100日後に死ぬワニ (Hyaku Nichi Go ni Shinu Wani)
- Genre: Slice of life
- Written by: Yuuki Kikuchi
- Published by: Shogakukan
- Imprint: Gessan Shōnen Sunday Comics
- Original run: December 12, 2019 – March 20, 2020
- Volumes: 1

100 Nichikan Ikita Wani
- Directed by: Shinichiro Ueda
- Written by: Miyuki Fukuda
- Music by: Seiji Kameda
- Studio: TIA
- Released: July 9, 2021

100 Nichi Go ni Shinu (X) Nezumi
- Written by: Yuuki Kikuchi
- Published by: Futabasha
- Imprint: Action Comics
- Original run: August 21, 2024 – November 29, 2024
- Volumes: 1

= 100 Nichi Go ni Shinu Wani =

Japanese web manga series

100 Nichi Go ni Shinu Wani (100日後に死ぬワニ) is a Japanese web manga series written and illustrated by Yuuki Kikuchi. It is also well known as the abbreviated "100 Wani". The series, which depicts an anthropomorphic crocodile's last 100 days before his death, was self-published on Twitter between December 2019 and March 2020. A single tankōbon volume was published by Shougakukan in April 2020. An anime film adaptation produced by TIA, titled 100 Nichikan Ikita Wani (100日間生きたワニ), was scheduled to be released in May 2021, but was delayed to July 2021, due to the COVID-19 pandemic.

== Overview ==
The story of 100 Nichi Go ni Shinu Wani follows the everyday life of the main character, Crocodile, a Japanese anthropomorphic male crocodile, consisting largely of socializing with his acquaintances, such as his best friend Mouse, and love interest. Unbeknownst to Crocodile, He will die in 100 days from the first issue of the manga, with each issue depicting a day of Crocodile's life. The number of days until Crocodile's death is made known to the reader through a text banner following every issue of the manga displaying the number of days until Crocodile's death and subsequently the final issue of the manga. The story is linked to the time of year during which it is serialized, and cultural events such as New Year's Day are also reflected in the story. In the 100th and final issue of the manga, serialized March 20, 2020, during Japanese cherry blossom season, the cause of Crocodile's inevitable death is implied: On the way to meet his friends to admire the cherry blossoms, Crocodile is fatally struck by a vehicle while helping a chick safely cross a road in a final act of good-samaritanism.
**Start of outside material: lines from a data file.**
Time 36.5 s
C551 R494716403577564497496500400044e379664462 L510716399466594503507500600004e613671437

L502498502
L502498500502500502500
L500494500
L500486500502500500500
Following the serialization of the manga's final issue, Taiwanese media outlet 4Gamers and others posited that the ending of this work may be related to the accidental death of a friend of Kikuchi's that was previously mentioned on his website. Kikuchi revealed during a livestream on March 21, 2020, the day after the serialization of the final issue, that it was indeed one of the triggers for creating the work, and said that his intention was "to convey a message to cherish the limited time we have, since you never know what might happen". According to Kikuchi, none of the characters in the work are modeled after specific individuals; rather, they are creations mixed from people he has met and experiences he has had.

In an interview with Oricon News, the author Yuuki Kikuchi states his motivation for creating the manga as follows:We will all die someday. To be alive is to die someday. If we are conscious of our own "end" and the "end" of those around us, perhaps our actions and way of life will move in a better direction. I hope that the crocodile will be an opportunity to think about these things.

==Media==
===Manga===
Written and illustrated by Yuuki Kikuchi, 100 Nichi Go ni Shinu Wani was published on the author's Twitter account from December 12, 2019, to March 20, 2020. The 100 days of the crocodile's life are counted down by four panels (13 panels in the final chapter, including the large panel) per day. The manga garnered over 300,000 likes per post, and was the number one trending topic on X (formerly known as Twitter) in the world on March 20, 2020, the day the series ended. A single tankōbon volume was published by Shougakukan on April 8, 2020. A sequel manga titled 100 Nichi Go ni Shinu (X) Nezumi was serialized on the same Twitter account from August 21 to November 29, 2024. A single tankōbon volume was published by Futabasha on December 18, 2024.

===Film===
An anime film adaptation produced by TIA, titled 100 Nichikan Ikita Wani (100日間生きたワニ), was scheduled to be released on May 28, 2021, but was delayed to July 9, 2021, due to the COVID-19 pandemic.

==Reception==
The manga was ranked 28th in Kadokawa Corporation's Da Vinci magazine's "Book of the Year" list in 2020.